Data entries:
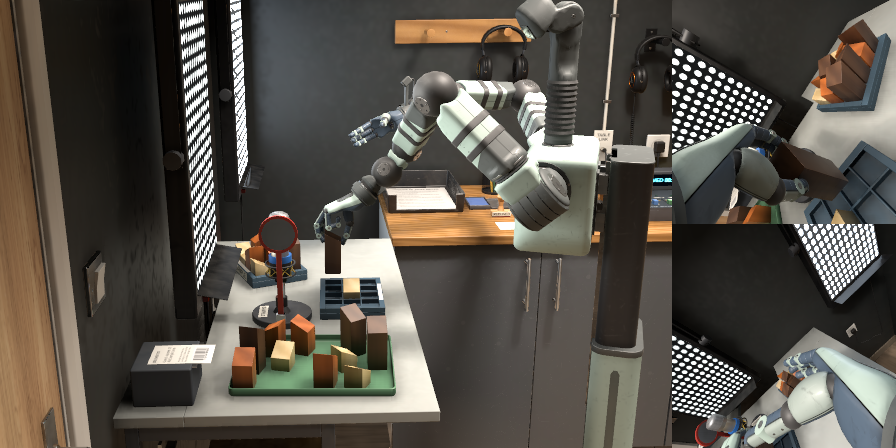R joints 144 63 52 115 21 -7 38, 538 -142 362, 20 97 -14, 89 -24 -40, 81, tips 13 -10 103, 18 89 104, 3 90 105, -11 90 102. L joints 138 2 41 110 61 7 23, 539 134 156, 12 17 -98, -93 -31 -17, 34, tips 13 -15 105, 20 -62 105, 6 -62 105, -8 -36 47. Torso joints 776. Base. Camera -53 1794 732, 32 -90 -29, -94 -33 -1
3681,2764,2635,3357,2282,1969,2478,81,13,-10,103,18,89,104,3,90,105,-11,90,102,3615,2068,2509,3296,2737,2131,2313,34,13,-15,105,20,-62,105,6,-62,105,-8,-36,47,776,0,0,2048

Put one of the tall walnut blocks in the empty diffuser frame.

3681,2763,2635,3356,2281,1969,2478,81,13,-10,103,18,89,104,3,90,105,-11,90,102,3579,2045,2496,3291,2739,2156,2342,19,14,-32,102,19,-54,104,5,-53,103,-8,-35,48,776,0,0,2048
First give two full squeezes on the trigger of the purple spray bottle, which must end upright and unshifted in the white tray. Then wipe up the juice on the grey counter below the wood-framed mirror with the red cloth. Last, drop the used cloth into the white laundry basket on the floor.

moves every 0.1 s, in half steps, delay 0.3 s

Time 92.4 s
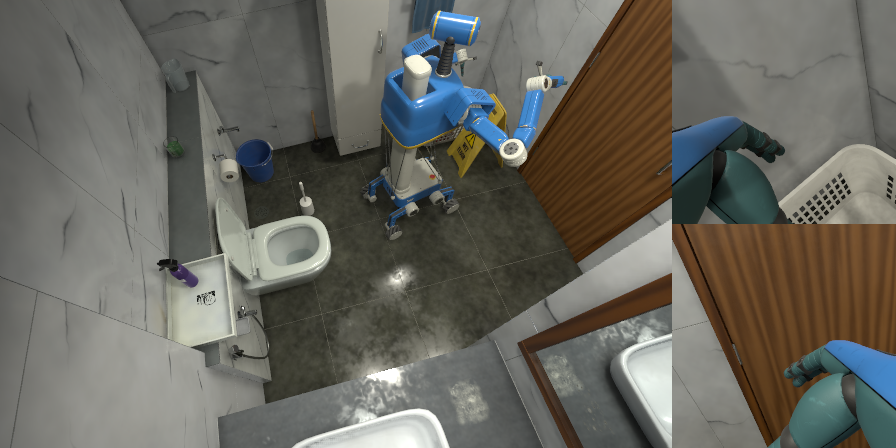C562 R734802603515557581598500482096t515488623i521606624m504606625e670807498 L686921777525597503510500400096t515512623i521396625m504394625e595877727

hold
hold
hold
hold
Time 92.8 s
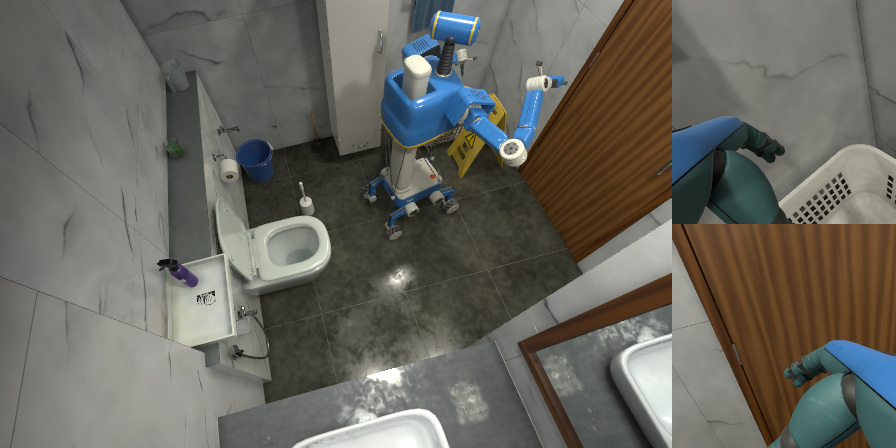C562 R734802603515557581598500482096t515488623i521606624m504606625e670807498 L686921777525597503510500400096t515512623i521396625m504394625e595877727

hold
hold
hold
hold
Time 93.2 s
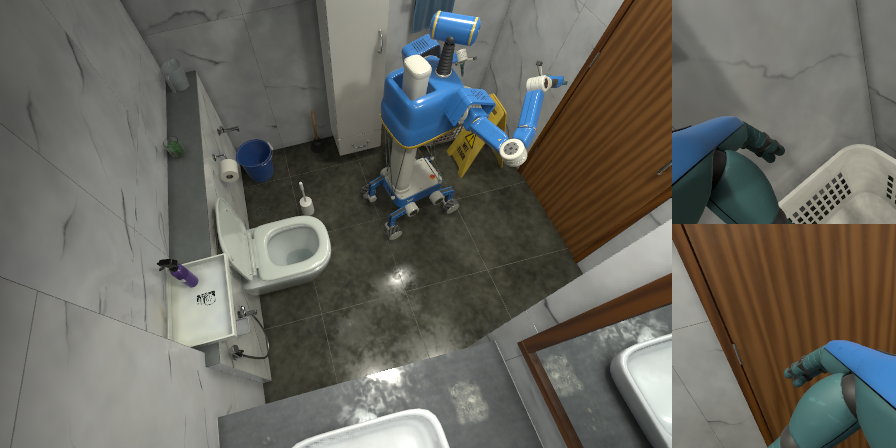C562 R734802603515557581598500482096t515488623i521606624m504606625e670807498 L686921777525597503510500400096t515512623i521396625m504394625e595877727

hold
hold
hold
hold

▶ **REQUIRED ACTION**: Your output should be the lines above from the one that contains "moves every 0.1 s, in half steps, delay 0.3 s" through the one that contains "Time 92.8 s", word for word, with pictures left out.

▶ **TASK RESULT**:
moves every 0.1 s, in half steps, delay 0.3 s

Time 92.4 s
C562 R734802603515557581598500482096t515488623i521606624m504606625e670807498 L686921777525597503510500400096t515512623i521396625m504394625e595877727

hold
hold
hold
hold
Time 92.8 s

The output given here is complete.